Ricardo’s example: “To produce the wine in Portugal, might require only the labour of 80 men for one year, and to produce the cloth in the same country, might require the labour of 90 men for the same time. It would therefore be advantageous for her to export wine in exchange for cloth. This exchange might even take place, notwithstanding that the commodity imported by Portugal could be produced there with less labour than in England. Though she could make the cloth with the labour of 90 men, she would import it from a country where it required the labour of 100 men to produce it, because it would be advantageous to her rather to employ her capital in the production of wine, for which she would obtain more cloth from England, than she could produce by diverting a portion of her capital from the cultivation of vines to the manufacture of cloth.”
Ricardo, and defenders of his theory, ignore or downplay a few flaws in this argument.
First, the existence of capital goods. England and Portugal have merrily been producing both goods since time immemorial. There are whole chains in place, equipment built and rebuilt, innovations, buyer and sellers, distribution processes, warehouses, transportation methods, etc.
By handwaving all that away, Ricardo et al. wave away the cost of transformation. It costs money to change manufacturing away from one thing to another. The capital investments need to be recouped at some level or the company behind it will become insolvent. Potentially more people will lose jobs than will be gained with the retooling. If the rewards are worth it, some will try it, but not all. The only way to ensure a transformation would to have the State dictate the change. Otherwise, people might change to the new process, or they might not.
What if we pretend these are new products, and the capital investments haven’t been made yet? The problem is worse, since we have no idea which country will be able to make what at what cost for which price.
Second, human desire. Not everyone wants to switch jobs. People aren’t rational, economic machines. People’s desires in what they want to produce and why are paramount and have more heft than a cold economical model. Yes, some will make the change, no doubt. Profits drive a lot of decisions but not all.

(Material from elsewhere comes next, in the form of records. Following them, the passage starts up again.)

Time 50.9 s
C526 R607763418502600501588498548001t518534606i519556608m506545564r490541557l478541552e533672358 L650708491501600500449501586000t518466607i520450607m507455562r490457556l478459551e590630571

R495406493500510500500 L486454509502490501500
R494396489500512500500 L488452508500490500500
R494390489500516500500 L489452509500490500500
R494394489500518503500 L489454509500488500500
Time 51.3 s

Third, international politics. If England and Portugal have a falling away and sever all ties because Portugal drummed the English in soccer, both countries will suffer more than if they had kept some of the production within their borders. The English won’t be drinking wine and the Portuguese will be walking around in old clothes wondering if they have to switch back to polyester.red-wine-bottle-vector
Fourth, interruptions of delivery. If the shipping routes between the countries stop and stop hard, say the Chunnel is shut down or the Channel is impassible for whatever reasons, like Poseidon has decided to make a come-back by declaring unending animosity against the English bulldog, it will be the same as point number three. Too many sober Englishmen and too many under-dressed Portuguese for anyone’s taste.
Fifth, technology doesn’t stand still, not with any human endeavor. Portugal might discover a better way to produce cloth, say by combining sheep and cotton trees. These mutants take only one man to make as much cloth as they import from England. Sorry, England, you lose the Portuguese cloth market.

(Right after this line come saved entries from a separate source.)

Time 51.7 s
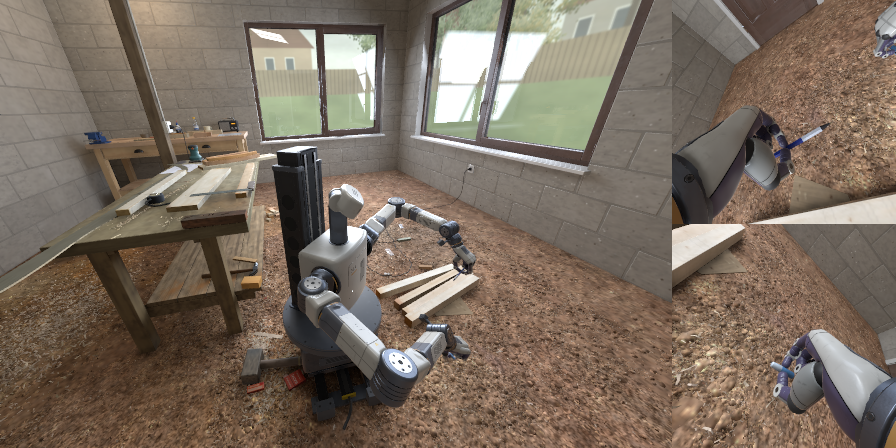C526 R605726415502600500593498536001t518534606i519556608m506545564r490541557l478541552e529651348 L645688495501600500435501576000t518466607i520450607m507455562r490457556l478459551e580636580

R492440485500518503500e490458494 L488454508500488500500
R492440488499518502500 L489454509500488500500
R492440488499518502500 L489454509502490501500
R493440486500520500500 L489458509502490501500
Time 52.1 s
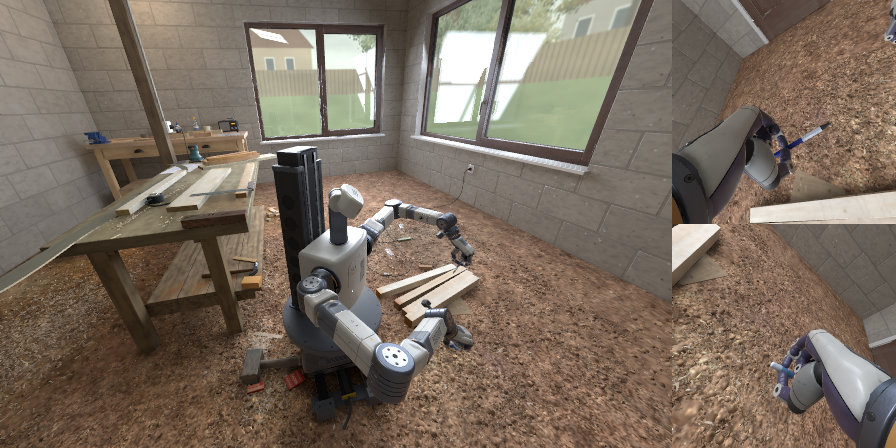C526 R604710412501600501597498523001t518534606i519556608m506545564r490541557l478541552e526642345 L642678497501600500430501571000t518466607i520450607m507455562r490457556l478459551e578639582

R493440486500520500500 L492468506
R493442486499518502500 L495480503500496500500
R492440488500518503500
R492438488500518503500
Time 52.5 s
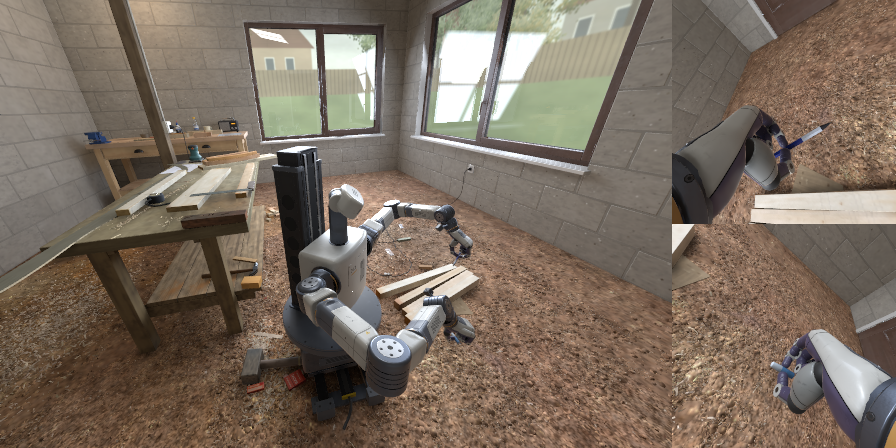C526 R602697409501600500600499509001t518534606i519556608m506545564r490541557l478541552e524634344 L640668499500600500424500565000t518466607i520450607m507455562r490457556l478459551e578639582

Sixth, third parties. What if France can out produce in cloth and wine than either other country? England loses the Portuguese cloth market and Portugal loses the English wine market. Now retooling will have to happen and we’re back to the first point.
Seventh, national interests. Let’s say England’s brightest minds find a way to utilize wine in a critical piece of their defensive structure. British soldiers in all the armed forces are up to 100% more effective with a glass of wine each night. Portugal gets wind of this through their devious Portuguese spies. What do you think is going to happen?
Portugal’s exported wine prices will go up for the English. Anyone selling wine to England will jack up their prices. It will be a price war, trying to determine how much England will be willing to spend on wine.
England’s options aren’t many. She can pay the increased price and try to offset it somehow. She can do without the military advantage. Or, she can go back to producing wine herself, but at this point she’d be behind where she was before that decision to out-source wine production.
pericles-quoteThere’s a great example in history where one country tried this exact nonsense. Ancient Athens under Pericles had expanded its empire to encompass a wide range of land. They had out-sourced grain production from the poor soil around Athens to more fertile lands, assuming they would always have the means and ways to pay for the grain and get it home by using the power of their nigh-invincible navy.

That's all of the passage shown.